Cuando no es también violencia, como en la versión revolucionaria borroka, a la que tanto apego muestra Iglesias, la izquierda no es más que un lamento rencoroso e incesante, y obsesión por el control.

Lo vemos a diario en la campaña de las elecciones a la Comunidad en Madrid. Mientras el PP de Ayuso (el que no está maniatado por la izquierda) se estruja el cerebro para que la gente pueda seguir viviendo sin que se desmadre la pandemia, el bloque progresista centra todos sus esfuerzos en sabotearla, porque desde el Gobierno de España han hecho imposible lo primero y ni siquiera han conseguir lo segundo.

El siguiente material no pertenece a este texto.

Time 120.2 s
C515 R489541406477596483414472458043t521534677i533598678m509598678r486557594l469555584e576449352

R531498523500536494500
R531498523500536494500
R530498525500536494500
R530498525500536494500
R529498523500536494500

Todos los mensajes de la izquierda, dentro y fuera de esta campaña, están inspirados en achicar las libertades de la gente. Cerrar los bares, subir impuestos para que ellos decidan a qué dedican lo que tú has ingresado de tu sueldo. Más controles, para todo y para todos, semáforos como los del ministro de Nutrición, restricciones y normas absurdas, siempre avaladas por la cada vez más nociva UE y siempre por el bien del controlado, claro.

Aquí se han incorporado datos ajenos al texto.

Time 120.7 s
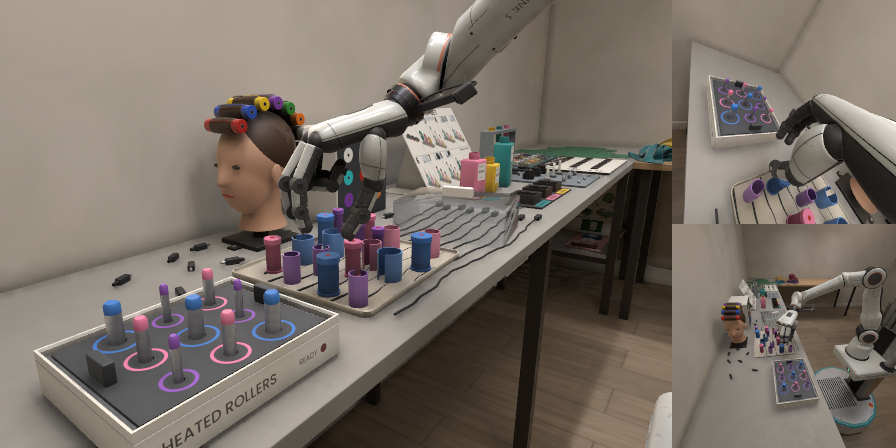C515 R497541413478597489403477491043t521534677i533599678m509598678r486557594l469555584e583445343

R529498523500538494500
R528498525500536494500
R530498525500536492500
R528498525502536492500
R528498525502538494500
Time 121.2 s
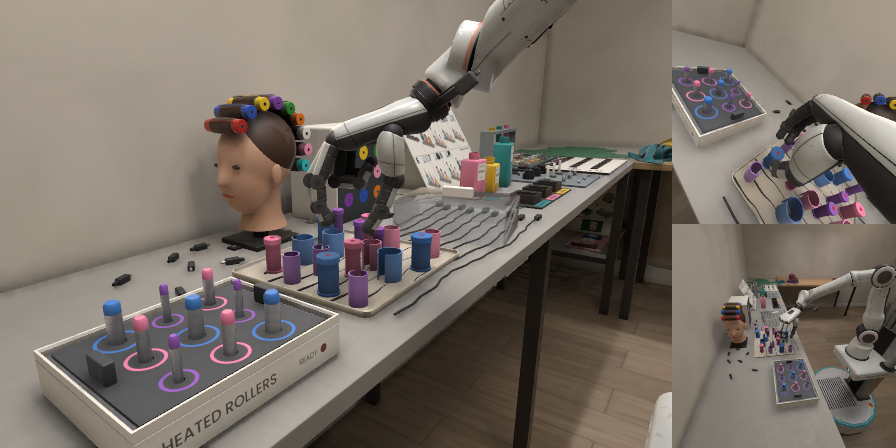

La izquierda no produce y vive para juzgar, controlar y condenar a los que simplemente viven y hacen cosas.  

La lógica con que lo justifican es parecida a la de los productores de antivirus y las casas de seguros. Pasan cosas terribles, toda seguridad es poca y no hay pecado peor que actuar con confianza, pensando que algo pueda salir bien sin necesidad de que interceda el Estado.

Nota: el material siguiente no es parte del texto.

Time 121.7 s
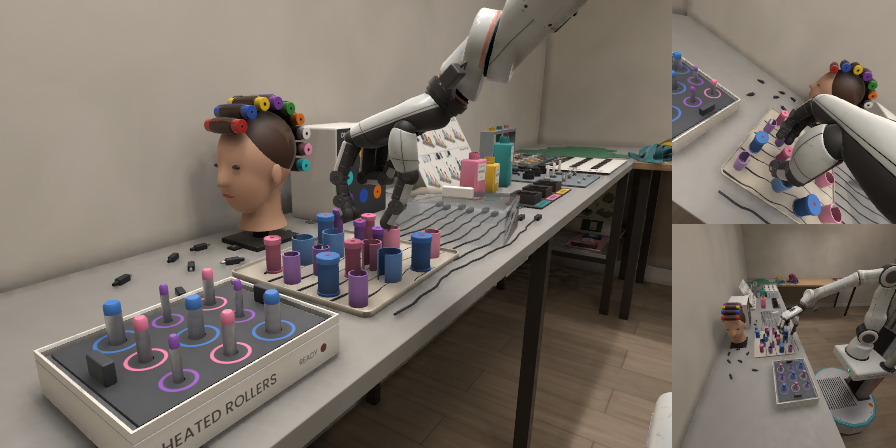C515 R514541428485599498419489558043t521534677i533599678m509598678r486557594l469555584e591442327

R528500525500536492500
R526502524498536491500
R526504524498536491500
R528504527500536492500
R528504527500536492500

Gracias a su hegemonía en los medios y las universidades, la izquierda ha conseguido para sí la benigna etiqueta de progresista. Pero su obsesión igualadora, y esa tendencia tramposa a plantear la utopía como patrón y sentarse a sacar defectos al que sí crea, son el peor lastre que hoy tenemos para el progreso. Piensen por ejemplo en el affaire de las pizzas de Ayuso. Mejor que los niños no coman, que que coman sin cumplir las normas –arbitrarias y estúpidas– que se ha inventado uno de sus burócratas.

Un mundo de izquierdas es un mundo muerto, porque la izquierda no produce y vive para juzgar, controlar y condenar a los que simplemente viven y hacen cosas. Un mundo de izquierdas sería invivible hasta para la izquierda. 

Sin ricos a los que esquilmar ni empresas a las que machacar. Sin folclóricas a las que despreciar, reguetoneros machistas a los que aleccionar o pecadores que fuman a los que crujir a impuestos y amonestar. Un mundo sin escritores problemáticos a los que corregir, sin botelloneros o turistas franceses a los que censurar, y sin alimentos a los que el ministro del ramo pueda poner semáforos.